つれない男女のウラの顔

彼女を助けてやりたい気持ちはあるが、今回はさすがに断るべきだ。これ以上深入りすると、抜け出せなくなるような気がするから。

それに本気で男に慣れたいのなら、俺なんかよりもっと経験豊富な男を選ぶべきだろう。俺は油断すると赤面するし、女を喜ばせるどころか失望させてきた男だから。

それとも、花梨は両親のためにその男と会う約束をしただけで、そこまで本気で男に慣れようとはしていないとか?“あまり気が乗らない”と零していたし。
だとすれば、練習相手に俺を選ぶのも分かる気がする。

だったらそんなデート断ればいいのに。まぁそこを引き受けてしまうのが、花梨の優しさなんだろうけど。
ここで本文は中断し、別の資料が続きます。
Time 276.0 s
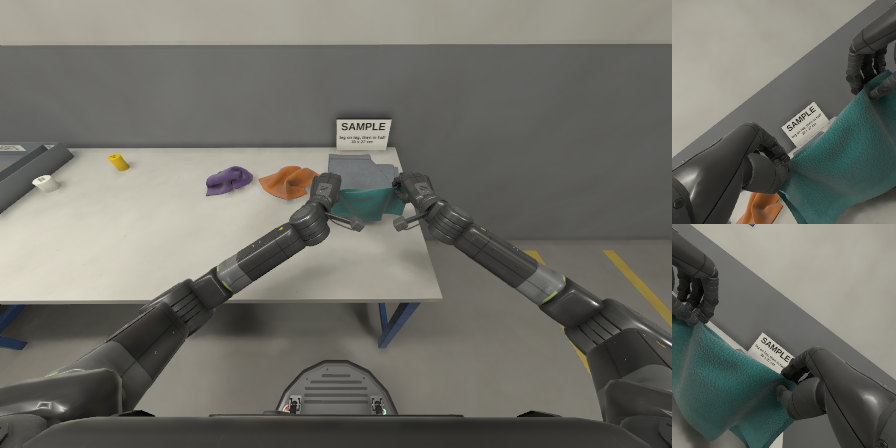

もし俺がここで断ったら、他の男に頼むのだろうか。石田なら喜んで引き受けそうだ。
…想像したら無理だな。それだけは阻止したい。

というか石田に限らず、花梨が他の男の隣を歩いている姿を想像したくない。
ついでに言えば、その幼なじみと上手くいけばいいなんて言ったのも本心じゃない。花梨がその男に心を開いていることが受け入れられなくて投げやりになってしまった。
ほんと俺ってくそダサいな。


結局俺には、花梨を放っておくことなんて選択肢は初めからなくて。むしろ自分の中に閉じ込めておきたくて仕方がないのだから、どうしようもない。


“なぁ、やっぱその子のこと好きなんだろ”
“素直になんねえと、すぐ他の男にとられるぞー”


さっきから二輪の言葉が鬱陶しいほど頭の中をぐるぐる回っている。

分かってる。もう認めるしかないってことくらい。

やはり俺は、彼女のことを───…。


「いいよ」


自分の中で何かが吹っ切れた。
開き直ったように首を縦に振ると、花梨が「…えっ」と驚いたような声を上げた。

自分から誘っておいて、おかしなやつだ。まぁそこも可愛いと思うのだが。